Trois questions à… Manuel Gonzalez

Trois questions à… Manuel Gonzalez

Le FC Renens n’est pas largué, en 2e inter. Même après l’été très agité du club du Censuy, et le départ de son président-mécène Alfonso Forgione, le FCR tient la route en 2e inter. Le jeune effectif de Manuel Gonzalez a énormément de mérite et ne lâche rien. Avec sept points, soit le même nombre que le FC Vernier, premier non-relégable, le maintien est un objectif réalisable. Le dernier match, un nul 3-3 sur le terrain de Dardania Lausanne, s’est révélé particulièrement encourageant. Même si les Renannais menaient 1-3 à un quart d’heure de la fin… Les trois derniers matches avant la trêve sont abordables: Vernier ce vendredi au Censuy, Plan-les-Ouates et Collex-Bossy. Six ou sept points? C’est jouable. Mais une partie du pari est déjà gagné: Renens n’est pas largué, contrairement à l’ES Malley, qui semble déjà condamné à la relégation.

Manuel Gonzalez, ce point est-il bon à prendre ou y a-t-il un peu de déception chez vous?

C’est toujours la même chose: avant le match, j’aurais signé pour un point. Mais quand on voit ce qui s’est passé pendant les 90 minutes… Oui, il y a un petit regret, mais je sais que c’est un bon résultat de faire match nul à Dardania.
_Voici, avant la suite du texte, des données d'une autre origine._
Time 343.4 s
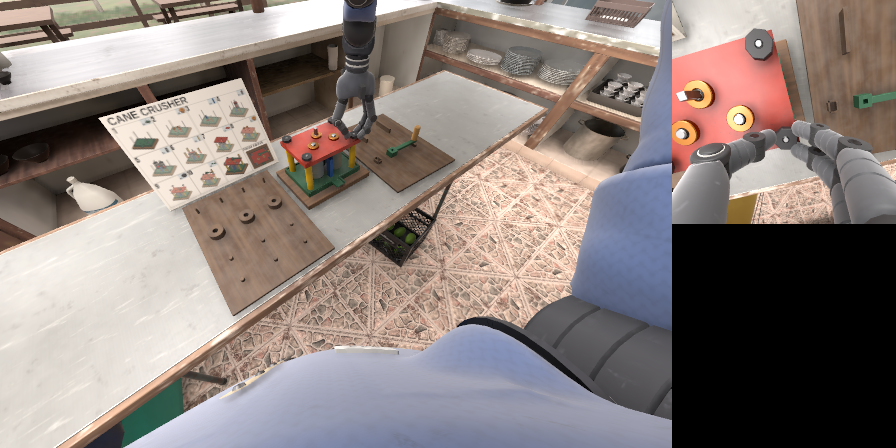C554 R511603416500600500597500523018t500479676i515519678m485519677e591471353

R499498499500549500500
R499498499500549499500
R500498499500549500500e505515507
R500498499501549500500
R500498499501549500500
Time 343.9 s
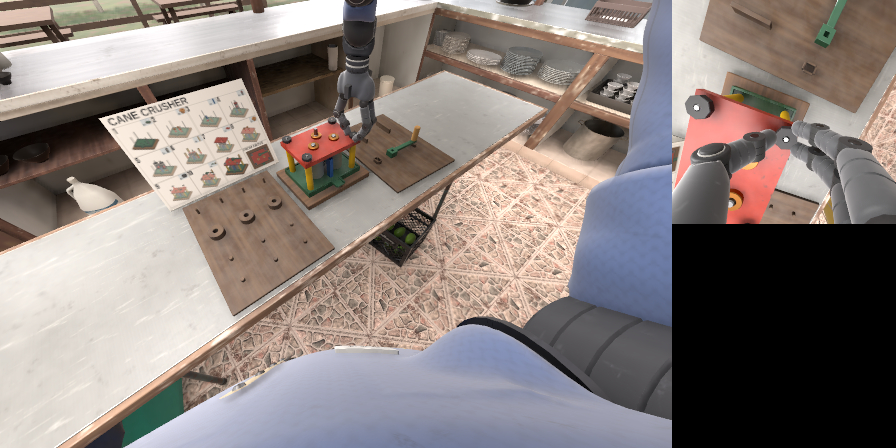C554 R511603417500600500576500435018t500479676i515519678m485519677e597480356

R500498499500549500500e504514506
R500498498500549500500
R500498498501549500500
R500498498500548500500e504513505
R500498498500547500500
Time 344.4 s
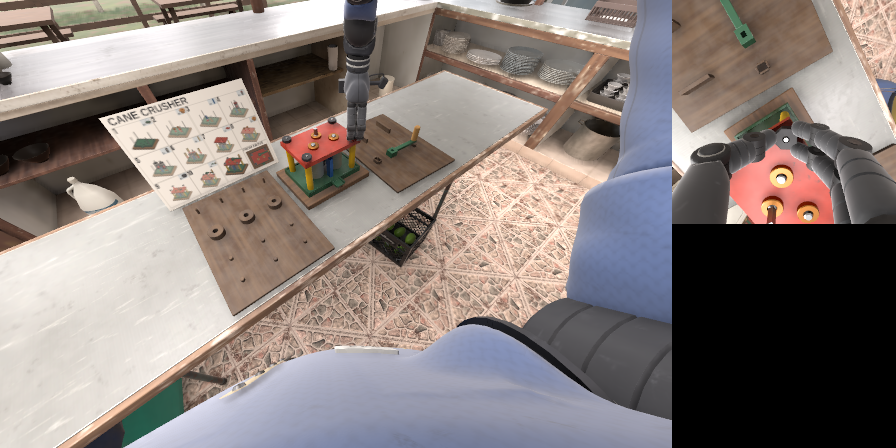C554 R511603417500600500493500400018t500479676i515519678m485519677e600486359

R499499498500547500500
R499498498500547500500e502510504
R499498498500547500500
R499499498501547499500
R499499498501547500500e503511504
Nous nous sommes bien battus, on a un gros état d’esprit. Depuis le match contre UGS, en Coupe suisse, j’ai décidé de faire jouer un peu plus les jeunes. Et ils me le rendent bien. On a battu UGS, et on a fait des points en championnat. Alors bien sûr, les joueurs d’expérience sont là, ce sont eux qui portent l’équipe. Je pense à Burak Demircan, dont le retour nous fait du bien, mais aussi à Toumi Trabelsi et à Nelson Teixeira, même s’il est un peu moins bien ces temps. Les « anciens » assurent, mais les jeunes ont beaucoup progressé. Le travail que l’on a fait depuis l’été paie. J’en étais convaincu: on jouait bien, mais on manquait d’un peu de réussite, d’un peu de concentration… Et là, les points rentrent. Cela prouve que l’on est dans le juste.

Au début de championnat, vous étiez condamnés d’avance aux yeux de beaucoup de monde. On entendait volontiers que Malley et vous étiez condamnés. Pensez-vous que le regard des gens ait changé?

J’ai entendu la même chose que vous, bien sûr. Et pour l’instant, on est encore sous la barre. Mais nous ne sommes pas ridicules et je n’entends personne rire. On a perdu à la dernière minute à Stade-Lausanne, où pas mal de monde a pris des claques. On a eu tous les cadors au début, mais on n’a rien lâché. Là, il nous reste trois matches jusqu’à la trêve. Autant vous dire qu’on les aborde avec les crocs. Après, ce qui m’importe, c’est de garder tout le monde. On a un jeune comme Onur Yildiz, qui est en train d’exploser. Il a marqué les trois buts contre Dardania… Est-ce qu’on va pouvoir le garder? Et Toumi Trabelsi, va-t-il rester? On l’espère. On fait tout pour leur donner envie.

A ce sujet, où en est la situation financière de votre club?

C’est compliqué, encore et toujours. Il n’y a pas eu de miracle depuis le mois d’août… Mais on essaie d’en faire abstraction. Et je crois pouvoir dire qu’on y arrive. Les gars sont là trois fois par semaine, et on est presque toujours vingt à l’entraînement. C’est ce qui nous permet d’y croire! Chaque week-end, je dois me priver de trois joueurs, car la feuille de match est trop petite! Leur état d’esprit est exceptionnel, je me permets de le dire. Je suis persuadé qu’on va se sauver. On va se battre jusqu’à la fin, mais on progresse, on prend des points. On va s’accrocher.